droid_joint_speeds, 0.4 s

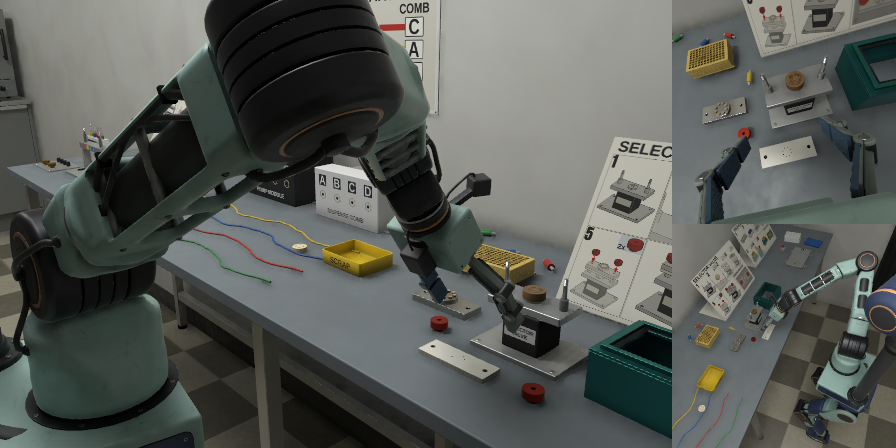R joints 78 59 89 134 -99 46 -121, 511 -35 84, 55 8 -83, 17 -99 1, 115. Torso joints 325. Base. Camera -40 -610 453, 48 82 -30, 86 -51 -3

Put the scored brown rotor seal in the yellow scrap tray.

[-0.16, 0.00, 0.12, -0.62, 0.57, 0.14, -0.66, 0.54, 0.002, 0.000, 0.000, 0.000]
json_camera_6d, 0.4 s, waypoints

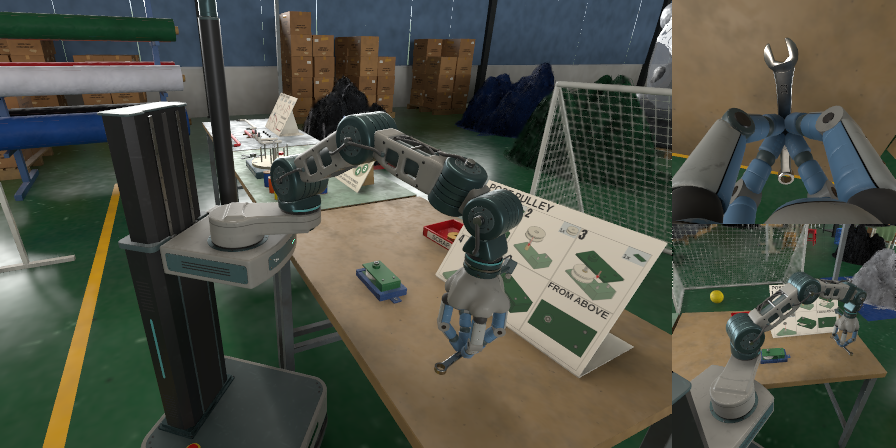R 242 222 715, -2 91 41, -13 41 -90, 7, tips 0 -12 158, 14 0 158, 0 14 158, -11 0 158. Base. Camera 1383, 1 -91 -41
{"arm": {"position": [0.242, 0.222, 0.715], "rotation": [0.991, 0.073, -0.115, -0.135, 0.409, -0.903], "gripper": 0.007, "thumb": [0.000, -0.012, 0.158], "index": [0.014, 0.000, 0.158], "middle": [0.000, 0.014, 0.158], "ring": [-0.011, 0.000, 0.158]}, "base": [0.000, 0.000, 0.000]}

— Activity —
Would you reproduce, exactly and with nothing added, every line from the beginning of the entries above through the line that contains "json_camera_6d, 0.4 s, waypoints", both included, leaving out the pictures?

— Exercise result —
droid_joint_speeds, 0.4 s

R joints 78 59 89 134 -99 46 -121, 511 -35 84, 55 8 -83, 17 -99 1, 115. Torso joints 325. Base. Camera -40 -610 453, 48 82 -30, 86 -51 -3

Put the scored brown rotor seal in the yellow scrap tray.

[-0.16, 0.00, 0.12, -0.62, 0.57, 0.14, -0.66, 0.54, 0.002, 0.000, 0.000, 0.000]
json_camera_6d, 0.4 s, waypoints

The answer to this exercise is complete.